I went to this Institution of Economic Development discussion last night hosted by Jim Coleman of Regeneris. The panel comprised Matthew Bell, Heather Wilkinson, Tony Rich and Dan Partridge (sorry couldn’t find a personal biog!).

The debate centred around the exciting part that social enterprises could play in regeneration and provision of public services if only central and local government would let it – Matthew went so far as to say that old ways of providing regeneration could never work again, a theme that Bob Kerslake has been pushing since the inception of the HCA, so that social enterprises were the obvious way forward.

The principle theme seemed to be that if only commissioning authorities would properly value social benefit rather than simply assessing the cash cost of provision (the private sector = no social benefit but cheaper, whereas social sector = social benefit but more expensive) then social enterprise could clearly be seen to outperform private sector.

It seems to me that the challenge for the social enterprise sector is threefold.

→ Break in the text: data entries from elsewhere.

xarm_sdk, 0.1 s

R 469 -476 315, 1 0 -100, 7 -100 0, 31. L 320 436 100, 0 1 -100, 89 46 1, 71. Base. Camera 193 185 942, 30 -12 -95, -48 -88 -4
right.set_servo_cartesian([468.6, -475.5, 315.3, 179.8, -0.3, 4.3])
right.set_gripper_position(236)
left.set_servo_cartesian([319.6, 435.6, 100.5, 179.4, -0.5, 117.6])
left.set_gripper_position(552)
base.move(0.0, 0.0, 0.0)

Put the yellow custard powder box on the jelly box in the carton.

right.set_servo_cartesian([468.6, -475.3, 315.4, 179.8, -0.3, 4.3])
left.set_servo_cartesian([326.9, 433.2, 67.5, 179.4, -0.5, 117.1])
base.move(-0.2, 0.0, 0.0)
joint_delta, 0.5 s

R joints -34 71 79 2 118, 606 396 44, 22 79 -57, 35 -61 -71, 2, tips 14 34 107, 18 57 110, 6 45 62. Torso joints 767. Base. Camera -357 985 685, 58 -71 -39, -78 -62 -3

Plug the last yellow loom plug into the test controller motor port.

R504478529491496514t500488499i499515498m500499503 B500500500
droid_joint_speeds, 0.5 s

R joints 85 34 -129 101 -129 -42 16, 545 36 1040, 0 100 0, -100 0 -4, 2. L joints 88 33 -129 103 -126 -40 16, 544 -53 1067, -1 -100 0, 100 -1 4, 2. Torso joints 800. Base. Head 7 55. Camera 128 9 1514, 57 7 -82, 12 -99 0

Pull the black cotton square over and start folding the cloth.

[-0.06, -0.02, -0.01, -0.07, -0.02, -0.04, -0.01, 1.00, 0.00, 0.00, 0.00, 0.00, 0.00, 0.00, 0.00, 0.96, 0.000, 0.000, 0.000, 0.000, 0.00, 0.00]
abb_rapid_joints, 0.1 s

Firstly can they persuade commissioning authorities that they are the most attractive option compared to private sector solutions? This requires the social sector to really major on the high value that should be placed on social benefits arising from retaining surpluses in the community and equally pointing out the potentially high cost to the community of employing private sector contractors who have no long term interest in the community (this includes most of the house builders involved in urban regeneration although not it would seem organisations such as Laing – see Long Term Regeneration or Short Term Puff). This will require greater emphasis on the concept and some simple but effective measurement of Social Return On Investment. It will also require the social sector to lobby the public sector to make sure they ask for social benefit in tender documents – it is an obvious truth that you get what you ask for and PFI, particularly the early examples, provide glaring evidence that inadequate tender documents result in inadequate delivered projects.

Secondly, can they persuade politicians, for whom a principle consideration will always be “will I get elected next time”, to take a longer term perspective and offer proper community leadership? This will always be problematic with regeneration projects, where the politicians represent the existing community and not the community who will move into the regeneration project! It is however absolutely essential a project has support from strong political leadership.

Thirdly can they persuade officers acting for commissioning authorities to trust them? Commissioning authorities at least know who the private sector companies are, although in the current economic climate perhaps more thought should be given to whether those companies will actually survive. A new or newish social enterprise perhaps with restricted financial backing represents an untested risk and of course that is what must be avoided at all costs by the public sector. Neil Homer from LDA gave a good example of this – they are proposing an eco-town community company to run all of the services in the new eco-town but the County Highways officer wants a £10m performance bond in case the company fails – he wouldn’t dream of asking Arriva or Stagecoach for such a bond, because he “trusts” them!

There would seem to be huge possibilities for the social enterprise sector but there is a lot of work to do and it is naive to think that old procurement methods will somehow never reappear because they don’t work in the current climate – everything changes and memories are short.